Author contributions: All authors equally contributed to this paper for conception, design of the study, literature review, analysis, drafting, critical revision, editing, and final approval of the final version.

Conflict-of-interest statement: The authors confirm that this article content has no conflicts of interest.

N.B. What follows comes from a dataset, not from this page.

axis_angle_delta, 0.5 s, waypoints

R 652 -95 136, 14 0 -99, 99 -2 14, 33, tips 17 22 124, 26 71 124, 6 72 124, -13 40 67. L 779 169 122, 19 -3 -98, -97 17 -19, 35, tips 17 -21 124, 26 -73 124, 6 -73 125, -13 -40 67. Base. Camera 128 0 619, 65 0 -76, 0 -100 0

Correspondence to: Serafina Perrone, MD, PhD, Department of Molecular and Developmental Medicine, University of Siena, Policlinico Santa Maria alle Scotte, Viale Bracci 36, 53100 Siena, Italy. saraspv@yahoo.it

Telephone: +39-0577-586542 Fax: +39-0577-586182

Received: August 29, 2015
Peer-review started: September 6, 2015
First decision: October 8, 2015
Revised: January 25, 2016
Accepted: February 14, 2016
Article in press: February 16, 2016
Published online: May 8, 2016
Processing time: 247 Days and 17.7 Hours

Core Tip

Core tip: The adverse outcomes on the offspring born from altered gestation are already known. The consequences of these perturbations have been demonstrated even after many decades from birth. In this review we summarize gestational conditions associated to fetal programming and elucidate the mechanisms involved in such kind of occurrence. We also describe to what extent oxidative stress (OS) is involved in a very wide spectrum of genetic, metabolic, and cellular responses, through the gene expression regulation, and cell growth modulation. By virtue of these properties, OS has been nominated as the lowest common denominator of adult disease programming.